A tree breaks due to storm and the broken part bends so that the top of the tree touches the ground making an angle of 30° with the ground. The distance between the foot of the tree to the point where the top touches the ground is 8 m. Find the height of the tree.

Answer 1

Answer:

The height of the tree is 8√3 m.

Step-by-step explanation:

Given :  

Let the broken part of the tree be AC & height of the remaining tree (AB)  be h m .

Distance between the foot of the tree to the point C is 8 cm i.e BC = 8 m

In right angle ∆ABC,

tan 30° =  P/B = AB/BC  

1/√3 = h/8

h = 8/√3 ………..(1)

In right angle ∆ABC,

sin 30° = P/H = AB /AC

½ = h / AC

½ = (8/√3)/AC

[From eq 1]

AC = 2 × 8/√3

AC = 16/√3 m

Height of the tree, H  = AB + AC  

H = 8/√3 + 16√3

H = (8 + 16)/√3

H = 24/√3

H = 24√3 / (√3 × √3)

[On Rationalising]

H = 24√3/3

H = 8√3 m

Hence, the height of the tree is 8√3 m.

HOPE THIS ANSWER WILL HELP YOU…

Answer 2

SOLUTION

Let AC was the original tree. Due to storm, it was broken into two parts.

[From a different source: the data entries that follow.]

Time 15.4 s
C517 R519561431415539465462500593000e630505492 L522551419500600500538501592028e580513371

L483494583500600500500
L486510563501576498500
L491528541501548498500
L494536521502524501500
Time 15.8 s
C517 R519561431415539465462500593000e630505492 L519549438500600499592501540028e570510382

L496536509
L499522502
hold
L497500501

The broken part A'B is making 30° with the ground.

In ∆A'BC,

$\frac{BC}{A'C} = tan30 \degree \\ \\ = > \frac{BC}{8} = \frac{1}{ \sqrt{3} } \\ \\ = > BC = (\frac{8}{ \sqrt{3} } )m \\ \\ \\ \frac{A'C}{A'B} = cos30 \degree \\ \\ = > \frac{8}{A'B} = \frac{ \sqrt{3} }{2} \\ \\ = > A'B = ( \frac{16}{ \sqrt{3} } )m$

Height of tree= A'B+ BC

$= > ( \frac{16}{ \sqrt{3} } + \frac{8}{ \sqrt{3} } )m = \frac{24}{ \sqrt{3} } m \\ \\ = > 8 \sqrt{3} m$

Hence, the height of the tree is 8√3m

hope it helps ☺️